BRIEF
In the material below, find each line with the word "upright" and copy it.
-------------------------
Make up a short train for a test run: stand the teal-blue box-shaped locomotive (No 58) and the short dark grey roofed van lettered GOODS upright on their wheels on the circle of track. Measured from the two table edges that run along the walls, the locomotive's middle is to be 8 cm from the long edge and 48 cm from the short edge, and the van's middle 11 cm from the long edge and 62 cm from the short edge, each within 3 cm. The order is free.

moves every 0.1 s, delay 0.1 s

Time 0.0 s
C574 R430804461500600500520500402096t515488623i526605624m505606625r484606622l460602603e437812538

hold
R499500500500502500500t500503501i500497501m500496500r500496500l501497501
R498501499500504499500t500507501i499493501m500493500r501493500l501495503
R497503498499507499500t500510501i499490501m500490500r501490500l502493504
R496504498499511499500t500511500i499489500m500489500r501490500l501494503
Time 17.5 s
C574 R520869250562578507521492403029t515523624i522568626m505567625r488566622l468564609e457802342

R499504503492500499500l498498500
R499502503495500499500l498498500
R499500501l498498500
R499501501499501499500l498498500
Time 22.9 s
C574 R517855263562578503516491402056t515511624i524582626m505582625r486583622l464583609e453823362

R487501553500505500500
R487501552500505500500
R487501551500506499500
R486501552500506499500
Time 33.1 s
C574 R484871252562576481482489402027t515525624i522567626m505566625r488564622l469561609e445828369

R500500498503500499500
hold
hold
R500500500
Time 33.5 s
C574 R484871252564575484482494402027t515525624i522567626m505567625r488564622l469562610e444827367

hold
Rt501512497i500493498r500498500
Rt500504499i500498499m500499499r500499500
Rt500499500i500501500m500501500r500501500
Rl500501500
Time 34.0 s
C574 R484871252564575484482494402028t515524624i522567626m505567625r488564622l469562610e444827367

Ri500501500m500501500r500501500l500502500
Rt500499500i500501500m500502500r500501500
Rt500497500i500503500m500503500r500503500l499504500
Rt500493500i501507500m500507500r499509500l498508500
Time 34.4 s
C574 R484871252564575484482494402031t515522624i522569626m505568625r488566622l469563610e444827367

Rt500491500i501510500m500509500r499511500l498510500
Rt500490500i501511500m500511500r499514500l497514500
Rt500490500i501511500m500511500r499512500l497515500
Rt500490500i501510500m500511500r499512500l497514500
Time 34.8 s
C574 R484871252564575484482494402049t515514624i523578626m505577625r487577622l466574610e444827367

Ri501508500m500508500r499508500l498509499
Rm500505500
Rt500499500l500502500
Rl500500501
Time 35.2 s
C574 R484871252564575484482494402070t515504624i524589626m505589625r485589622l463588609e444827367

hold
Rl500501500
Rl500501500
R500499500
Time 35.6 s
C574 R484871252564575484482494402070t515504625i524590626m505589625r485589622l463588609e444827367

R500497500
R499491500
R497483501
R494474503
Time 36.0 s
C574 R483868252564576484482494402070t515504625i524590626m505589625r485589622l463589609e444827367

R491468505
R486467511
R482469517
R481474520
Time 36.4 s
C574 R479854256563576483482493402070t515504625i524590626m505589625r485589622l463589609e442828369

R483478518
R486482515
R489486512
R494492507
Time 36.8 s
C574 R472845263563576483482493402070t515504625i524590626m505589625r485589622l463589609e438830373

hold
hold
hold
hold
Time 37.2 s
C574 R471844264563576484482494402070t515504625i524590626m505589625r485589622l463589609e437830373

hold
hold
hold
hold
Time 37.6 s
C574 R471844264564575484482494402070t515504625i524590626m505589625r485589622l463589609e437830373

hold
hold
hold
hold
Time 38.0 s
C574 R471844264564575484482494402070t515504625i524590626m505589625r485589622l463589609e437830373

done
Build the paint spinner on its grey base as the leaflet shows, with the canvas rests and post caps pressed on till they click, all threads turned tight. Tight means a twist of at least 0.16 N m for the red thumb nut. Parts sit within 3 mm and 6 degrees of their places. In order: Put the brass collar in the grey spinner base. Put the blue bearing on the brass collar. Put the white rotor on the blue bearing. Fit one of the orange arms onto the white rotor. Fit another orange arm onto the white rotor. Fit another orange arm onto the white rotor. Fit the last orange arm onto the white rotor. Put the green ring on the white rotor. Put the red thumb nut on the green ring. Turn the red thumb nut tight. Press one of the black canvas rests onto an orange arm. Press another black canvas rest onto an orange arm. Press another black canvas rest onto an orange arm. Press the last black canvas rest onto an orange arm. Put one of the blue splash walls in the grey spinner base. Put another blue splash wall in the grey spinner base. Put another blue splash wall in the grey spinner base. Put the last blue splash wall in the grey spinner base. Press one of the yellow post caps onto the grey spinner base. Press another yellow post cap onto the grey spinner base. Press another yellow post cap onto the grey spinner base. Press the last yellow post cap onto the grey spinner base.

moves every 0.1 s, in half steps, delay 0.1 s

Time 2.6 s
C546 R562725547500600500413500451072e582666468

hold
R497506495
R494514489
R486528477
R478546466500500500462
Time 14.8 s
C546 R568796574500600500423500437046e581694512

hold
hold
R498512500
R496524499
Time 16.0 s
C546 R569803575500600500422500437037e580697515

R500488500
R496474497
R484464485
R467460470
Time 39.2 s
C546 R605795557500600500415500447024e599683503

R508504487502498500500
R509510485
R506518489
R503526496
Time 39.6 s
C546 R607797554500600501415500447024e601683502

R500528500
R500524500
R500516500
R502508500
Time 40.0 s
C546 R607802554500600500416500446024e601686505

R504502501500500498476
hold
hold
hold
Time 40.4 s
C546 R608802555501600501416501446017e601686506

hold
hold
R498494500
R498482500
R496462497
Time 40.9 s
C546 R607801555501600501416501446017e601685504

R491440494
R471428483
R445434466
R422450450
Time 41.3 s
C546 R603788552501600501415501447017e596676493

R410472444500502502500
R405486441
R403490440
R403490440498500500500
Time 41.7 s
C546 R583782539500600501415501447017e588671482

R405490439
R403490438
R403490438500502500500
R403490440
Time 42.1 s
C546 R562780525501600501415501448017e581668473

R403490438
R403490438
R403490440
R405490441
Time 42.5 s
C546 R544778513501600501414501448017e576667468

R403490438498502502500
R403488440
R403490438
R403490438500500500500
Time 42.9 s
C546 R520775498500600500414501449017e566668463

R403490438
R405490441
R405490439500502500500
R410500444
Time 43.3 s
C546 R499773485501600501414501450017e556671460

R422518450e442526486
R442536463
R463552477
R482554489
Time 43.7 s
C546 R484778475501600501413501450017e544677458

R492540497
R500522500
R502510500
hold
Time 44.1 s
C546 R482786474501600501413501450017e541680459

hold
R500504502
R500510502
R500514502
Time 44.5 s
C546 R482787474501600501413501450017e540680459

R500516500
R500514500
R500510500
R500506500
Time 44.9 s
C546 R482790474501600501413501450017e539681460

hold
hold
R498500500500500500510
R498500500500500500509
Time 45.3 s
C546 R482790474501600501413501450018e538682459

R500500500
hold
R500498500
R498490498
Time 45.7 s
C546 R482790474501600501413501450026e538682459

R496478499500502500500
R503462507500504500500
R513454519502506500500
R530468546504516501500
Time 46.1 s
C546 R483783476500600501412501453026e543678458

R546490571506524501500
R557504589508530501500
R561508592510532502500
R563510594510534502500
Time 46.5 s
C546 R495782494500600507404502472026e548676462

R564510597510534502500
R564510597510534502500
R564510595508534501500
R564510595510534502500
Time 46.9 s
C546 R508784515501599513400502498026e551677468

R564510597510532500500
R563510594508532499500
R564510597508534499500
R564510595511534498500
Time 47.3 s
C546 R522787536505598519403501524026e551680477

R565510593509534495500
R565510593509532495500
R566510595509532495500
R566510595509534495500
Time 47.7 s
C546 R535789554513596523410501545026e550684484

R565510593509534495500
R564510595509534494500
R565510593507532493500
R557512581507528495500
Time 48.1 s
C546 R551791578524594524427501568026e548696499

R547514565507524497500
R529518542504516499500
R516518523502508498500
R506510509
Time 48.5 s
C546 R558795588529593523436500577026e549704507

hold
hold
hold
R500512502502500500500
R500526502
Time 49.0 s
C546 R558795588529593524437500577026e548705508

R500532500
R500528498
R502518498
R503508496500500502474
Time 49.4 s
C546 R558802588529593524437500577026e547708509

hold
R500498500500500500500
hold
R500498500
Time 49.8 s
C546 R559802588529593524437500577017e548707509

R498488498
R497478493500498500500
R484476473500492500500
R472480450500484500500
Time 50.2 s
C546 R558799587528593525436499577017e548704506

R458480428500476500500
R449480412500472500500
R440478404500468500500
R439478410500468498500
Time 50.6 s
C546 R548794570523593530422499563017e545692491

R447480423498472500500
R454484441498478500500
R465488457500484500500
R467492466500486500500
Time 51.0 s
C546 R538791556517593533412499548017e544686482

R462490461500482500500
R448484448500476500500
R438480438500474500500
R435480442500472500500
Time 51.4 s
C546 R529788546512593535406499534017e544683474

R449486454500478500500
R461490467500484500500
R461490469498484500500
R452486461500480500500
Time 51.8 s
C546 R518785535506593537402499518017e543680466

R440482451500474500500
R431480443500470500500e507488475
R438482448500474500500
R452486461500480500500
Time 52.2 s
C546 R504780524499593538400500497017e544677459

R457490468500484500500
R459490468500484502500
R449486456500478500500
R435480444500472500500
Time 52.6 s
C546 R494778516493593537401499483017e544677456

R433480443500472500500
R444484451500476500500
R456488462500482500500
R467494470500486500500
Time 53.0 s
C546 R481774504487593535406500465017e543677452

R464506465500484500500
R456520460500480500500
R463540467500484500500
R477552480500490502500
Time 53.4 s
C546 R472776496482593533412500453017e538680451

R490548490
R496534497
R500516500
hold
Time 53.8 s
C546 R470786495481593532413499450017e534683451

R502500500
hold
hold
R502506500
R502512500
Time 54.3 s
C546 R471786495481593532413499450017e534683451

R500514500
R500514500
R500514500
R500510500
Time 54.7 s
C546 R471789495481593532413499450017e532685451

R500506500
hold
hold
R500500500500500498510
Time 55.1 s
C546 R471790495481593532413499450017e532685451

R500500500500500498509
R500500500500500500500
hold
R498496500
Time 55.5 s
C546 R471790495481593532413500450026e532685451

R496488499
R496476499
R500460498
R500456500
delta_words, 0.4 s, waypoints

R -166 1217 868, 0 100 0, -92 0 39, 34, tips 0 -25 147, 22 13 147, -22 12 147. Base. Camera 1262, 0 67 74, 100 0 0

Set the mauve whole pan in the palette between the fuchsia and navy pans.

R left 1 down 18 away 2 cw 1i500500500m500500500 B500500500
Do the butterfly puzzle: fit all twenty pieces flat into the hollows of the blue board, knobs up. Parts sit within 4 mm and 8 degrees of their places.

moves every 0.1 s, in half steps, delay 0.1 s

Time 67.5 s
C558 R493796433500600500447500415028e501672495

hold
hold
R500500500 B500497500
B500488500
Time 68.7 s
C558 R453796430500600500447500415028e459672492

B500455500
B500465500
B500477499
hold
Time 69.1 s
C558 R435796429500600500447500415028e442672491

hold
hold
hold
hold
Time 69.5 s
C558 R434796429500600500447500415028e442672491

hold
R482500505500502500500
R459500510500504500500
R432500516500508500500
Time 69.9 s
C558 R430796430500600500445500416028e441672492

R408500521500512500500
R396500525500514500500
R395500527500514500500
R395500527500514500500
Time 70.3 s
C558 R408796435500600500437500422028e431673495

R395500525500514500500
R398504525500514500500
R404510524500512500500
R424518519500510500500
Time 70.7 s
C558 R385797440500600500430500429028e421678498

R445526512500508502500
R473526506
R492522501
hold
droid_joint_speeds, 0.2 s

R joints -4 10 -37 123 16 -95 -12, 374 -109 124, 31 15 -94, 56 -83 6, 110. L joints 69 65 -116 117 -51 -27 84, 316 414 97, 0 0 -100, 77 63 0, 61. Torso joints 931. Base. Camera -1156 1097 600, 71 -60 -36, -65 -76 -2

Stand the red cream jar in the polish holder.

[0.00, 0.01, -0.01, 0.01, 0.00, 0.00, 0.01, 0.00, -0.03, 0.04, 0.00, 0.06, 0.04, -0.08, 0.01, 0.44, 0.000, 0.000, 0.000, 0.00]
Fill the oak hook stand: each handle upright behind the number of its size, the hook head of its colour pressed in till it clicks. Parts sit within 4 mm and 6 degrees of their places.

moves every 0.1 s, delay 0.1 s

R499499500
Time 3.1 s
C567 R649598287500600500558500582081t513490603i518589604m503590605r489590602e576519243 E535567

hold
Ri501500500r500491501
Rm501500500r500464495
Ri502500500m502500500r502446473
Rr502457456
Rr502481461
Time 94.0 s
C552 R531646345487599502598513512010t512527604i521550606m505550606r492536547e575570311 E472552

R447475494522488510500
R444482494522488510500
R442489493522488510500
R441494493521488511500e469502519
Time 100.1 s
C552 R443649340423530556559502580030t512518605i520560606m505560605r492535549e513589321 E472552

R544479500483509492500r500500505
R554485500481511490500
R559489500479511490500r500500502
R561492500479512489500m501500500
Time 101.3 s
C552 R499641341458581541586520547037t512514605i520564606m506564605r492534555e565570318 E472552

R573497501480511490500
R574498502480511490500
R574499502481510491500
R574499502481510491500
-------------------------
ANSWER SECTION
Make up a short train for a test run: stand the teal-blue box-shaped locomotive (No 58) and the short dark grey roofed van lettered GOODS upright on their wheels on the circle of track. Measured from the two table edges that run along the walls, the locomotive's middle is to be 8 cm from the long edge and 48 cm from the short edge, and the van's middle 11 cm from the long edge and 62 cm from the short edge, each within 3 cm. The order is free.
Fill the oak hook stand: each handle upright behind the number of its size, the hook head of its colour pressed in till it clicks. Parts sit within 4 mm and 6 degrees of their places.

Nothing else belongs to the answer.